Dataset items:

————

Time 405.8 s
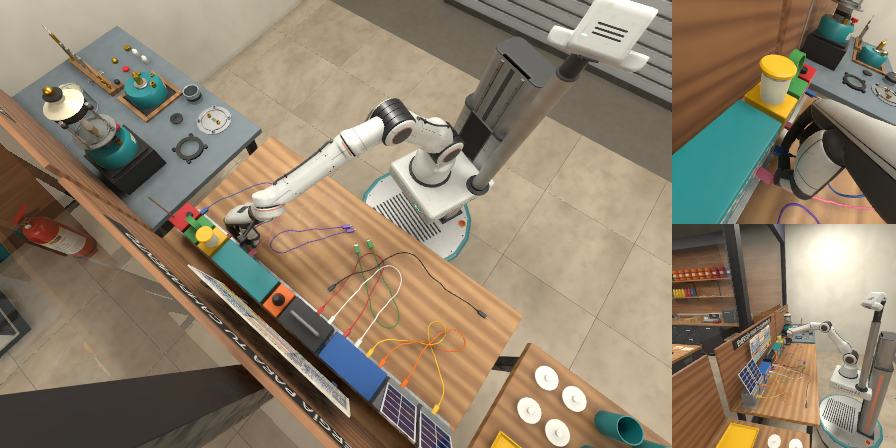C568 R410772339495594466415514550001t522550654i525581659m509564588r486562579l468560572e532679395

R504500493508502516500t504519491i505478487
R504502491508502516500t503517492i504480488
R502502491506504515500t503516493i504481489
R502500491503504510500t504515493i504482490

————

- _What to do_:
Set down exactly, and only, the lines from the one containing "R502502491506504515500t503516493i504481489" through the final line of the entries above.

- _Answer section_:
R502502491506504515500t503516493i504481489
R502500491503504510500t504515493i504482490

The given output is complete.